The Role of 790.03 in Bad Faith Litigation
Although Section 790.03 does not provide a private right of action, it is far from irrelevant in litigation. Courts regularly look to the standards set out in 790.03 and the Fair Claims Settlement Practices Regulations (10 CCR 2695) as evidence of the standard of care that insurers must meet. In a common law bad faith case, an insurer’s violation of 790.03 provisions can be powerful evidence that the insurer’s conduct was unreasonable.
This is the practical pathway: 790.03 defines what constitutes unfair claims settlement practices. Common law bad faith provides the cause of action and the damages. The two work together — the statute provides the standard, and the common law provides the remedy.
For a detailed explanation of how 790.03 and the 790 letter function as tools in the claims process, see the full article on Insurance Code 790.03 and the 790 letter.
The Practical Pathway for Policyholders
For a policyholder dealing with an insurer that is acting unfairly, the practical pathway in California involves multiple tracks working simultaneously:
- Document everything. Keep written records of every communication, every delay, every lowball offer, and every misrepresentation. This documentation forms the foundation of both a CDI complaint and a potential bad faith lawsuit.
- Send a 790 letter. Even though the statute does not provide a private cause of action, a formal letter citing the specific provisions of 790.03 that the insurer is violating puts the insurer on notice, creates a paper trail, and can change the dynamics of the claim.
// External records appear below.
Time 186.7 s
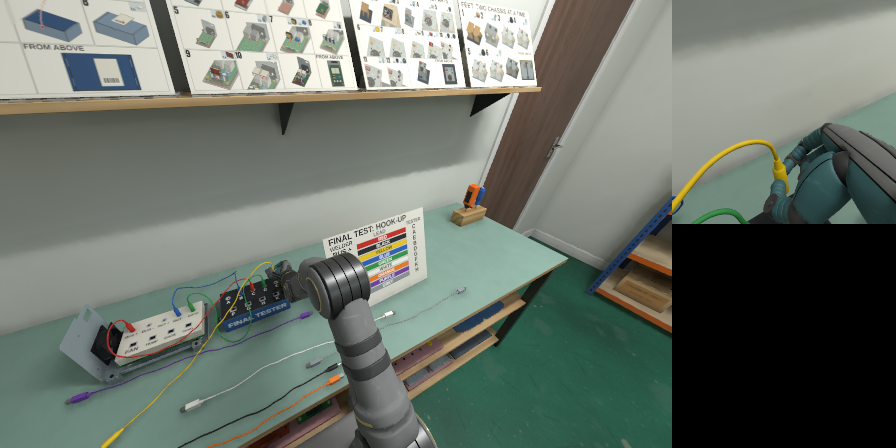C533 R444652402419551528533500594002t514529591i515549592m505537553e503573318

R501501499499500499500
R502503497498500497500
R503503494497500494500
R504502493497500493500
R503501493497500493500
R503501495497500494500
- File a CDI complaint. The administrative remedy creates an official record and may prompt the insurer to reconsider its position.
- Consult an attorney.If the insurer’s conduct is egregious enough to constitute bad faith, the full range of common law remedies — including compensatory damages, emotional distress, punitive damages, and Brandt fees — may be available. An experienced insurance bad faith attorney can evaluate the claim and advise on whether litigation is warranted.
Key Takeaways
- Royal Globe Ins. Co. v. Superior Court (1979) briefly allowed private lawsuits under Insurance Code 790.03. Moradi-Shalal v. Fireman’s Fund (1988) reversed that holding and eliminated the private right of action. This has been settled law for over 35 years.
- Policyholders cannot sue their insurer directly under Section 790.03. Any complaint alleging a standalone 790.03 cause of action will be dismissed.
- The primary remedy for insurer misconduct is a common law bad faith claim — breach of the implied covenant of good faith and fair dealing — which provides compensatory damages, emotional distress, punitive damages, and Brandt fees.
- Breach of contract claims are available when the insurer fails to pay benefits owed, regardless of whether bad faith is established.
- A CDI complaint is the administrative remedy for 790.03 violations. It creates an official record but does not award damages to the policyholder.
- Although 790.03 does not provide a private right of action, its standards are highly relevant in bad faith litigation as evidence of the insurer’s standard of care.
- The practical pathway combines documentation, 790 letters, CDI complaints, and — when warranted — litigation through common law bad faith and breach of contract causes of action.